Скопа Московская (СИ) - Сапожников Борис Владимирович
[3] Земляной город — историческая местность Москвы внутри несохранившихся крепостных стен Земляного города (ныне Садового кольца), но вне Кремля, Китай-города и Белого города (ныне Бульварного кольца).Это была четвёртая после стен Кремля, Китай-города и Белого города крепостная стена Москвы.
[4]Послужильцы — вооружённые слуги, принадлежавшие к несвободному населению. Все вооружённые холопы или челядь, ходившая за своими боярами в походы, составляли боярский двор, старинное название дружины или свиты боярской. Послужильцы существовали в Российском государстве в XVI—XVIII веках, составляли вооружённую свиту и личную охрану крупных и средних землевладельцев и несли военную службу вместе с дворянами, составляя значительную, а то и большую часть поместного войска. Боевые слуги занимали промежуточное социальное положение между дворянством и крестьянами. По сравнению с совершенно бесправными пашенными холопами эта прослойка, постоянно пополнявшаяся разорившимися мелкопоместными детьми боярскими, пользовалась известными привилегиями
Глава четвертая
Скуратовна
Как ехать в гости к моей отравительнице большой вопрос. А не ехать я не мог. Нужно было нанести визит куме, поднесшей мне кубок с ядом, и хорошенько с ней переговорить. По душам.

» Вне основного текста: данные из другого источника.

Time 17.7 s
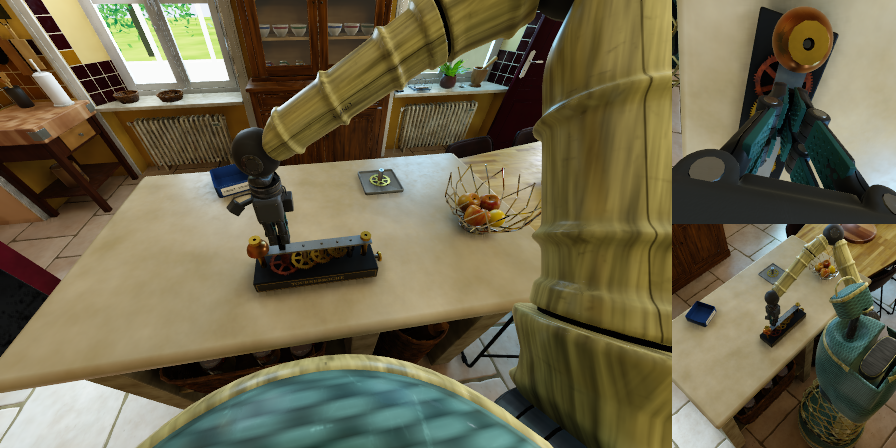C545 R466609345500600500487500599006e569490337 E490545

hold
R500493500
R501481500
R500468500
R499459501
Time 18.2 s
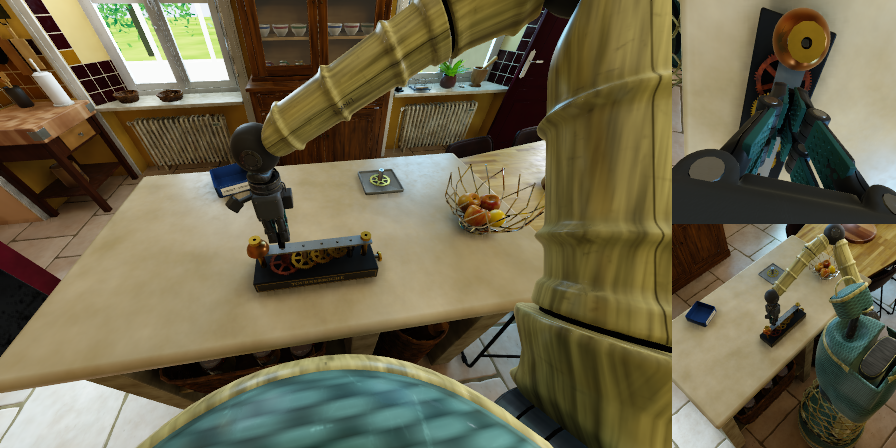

Конечно, я первым делом отправил людей следить за усадьбой её мужа, царёва брата Дмитрия. В гости поеду, конечно же, когда он будет в отъезде. Как оказалось, он почти не бывал дома, едва ли всё время пропадая с братом в Кремле. Конечно же, не хотел великий конюший отходить далеко от царя — иначе кто ему будет шептать в ухо об изменах, окружающих его. Прямо как Грозному и Годунову в последние годы жизни. Екатерина же, супруга его, не могла подолгу отлучаться из дому, потому что вела хозяйство, за которым постоянный пригляд нужен.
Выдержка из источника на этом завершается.